When I was at school I shared a room with a lovely girl called Sidney, though I’m sure that can’t have been her real name. She was a rather timid little thing – terribly earnest and quite determined that she was one day going to be a Famous Mathematician. Little Sidney’s problem was that she used to sleepwalk. I’d wake in the middle of the night and hear her pottering about the place. The first time she did it I thought she was just getting up to go to the loo, but after a couple of minutes I realised she was still footling around, so I turned the light on and found her on the floor, rooting about under the bed.
She was always at it – wandering up and down and banging into things. Or scratching at the walls, like some restless soul. Sometimes she’d chatter away to herself while she was in mid-sleepwalk. I once woke to find her standing at the window with the curtains wide open, nattering away like a gibbon. Which was pretty creepy, let me tell you. And, since I used to find the whole thing rather fascinating, on this particular occasion I slipped out of bed and tiptoed over to her side. I’d learnt that whenever she went off on one of her little walkabouts it was best just to try and gently steer her back to her bed, without waking her. But this one time I crept over and I began to talk to her – these quite innocent little enquiries. To try and get her to tell me what was going on.
It sounds almost cruel, but it really was nothing but honest-to-goodness curiosity. It was as if some secret hatch had been left open. I felt like a psychic, talking to someone on the other side.
I can’t remember now what it was she was ranting on about. I sometimes wonder what became of the poor little mite. I half expect to see her picture in the paper, next to a story about her being awarded the Nobel Prize for Maths. It really wouldn’t surprise me. But I’ll never forget that sense of her wandering through the caves and caverns of her own unconscious and me briefly having this string-and-tin-can telephone, through which I imagined she could report back to me.

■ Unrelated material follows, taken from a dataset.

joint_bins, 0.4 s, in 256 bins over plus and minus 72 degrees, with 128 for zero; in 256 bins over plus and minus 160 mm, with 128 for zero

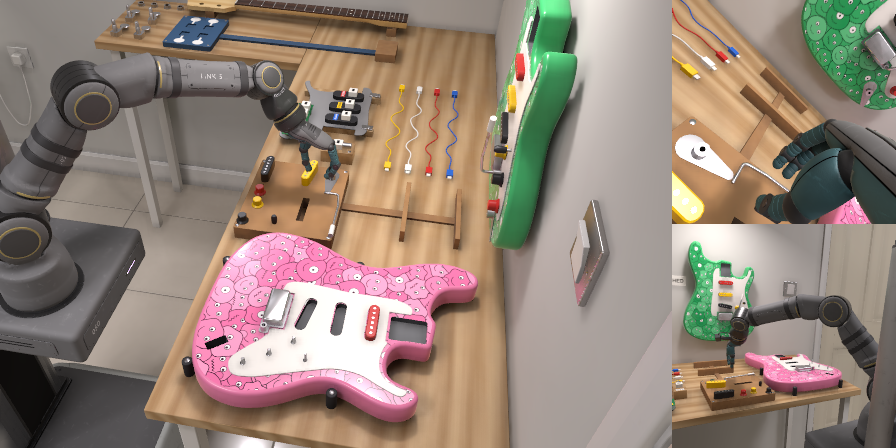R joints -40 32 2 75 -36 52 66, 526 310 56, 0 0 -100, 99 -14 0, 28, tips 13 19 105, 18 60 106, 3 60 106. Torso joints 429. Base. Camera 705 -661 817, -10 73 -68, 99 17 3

God only knows the state of my own unconscious mind these days – what chasms of angst and swamps of melancholia are bubbling away down there. It must look like the bloody Somme. Or Nagasaki. And who knows if such a ravaged landscape ever really recovers. If I’ve grasped anything over the last few months it’s that grief … or mourning … or whatever you want to call it, is not a continuum. Is not an arrow on a successful company’s sales chart, rising inexorably towards the north-east. You don’t wake up each morning feeling a tiny bit better than the day before.
I fully anticipate that five years from now – or ten, or twenty, if I manage to last that long – I shall be shuffling through my garden, with a trug in one hand and a copy of Woman’s Weekly in the other and, for no discernible reason, I will be struck again by the magnitude of John’s death. And it will rip right through me and rend me asunder with just as much force as the day I first heard about it, three months ago.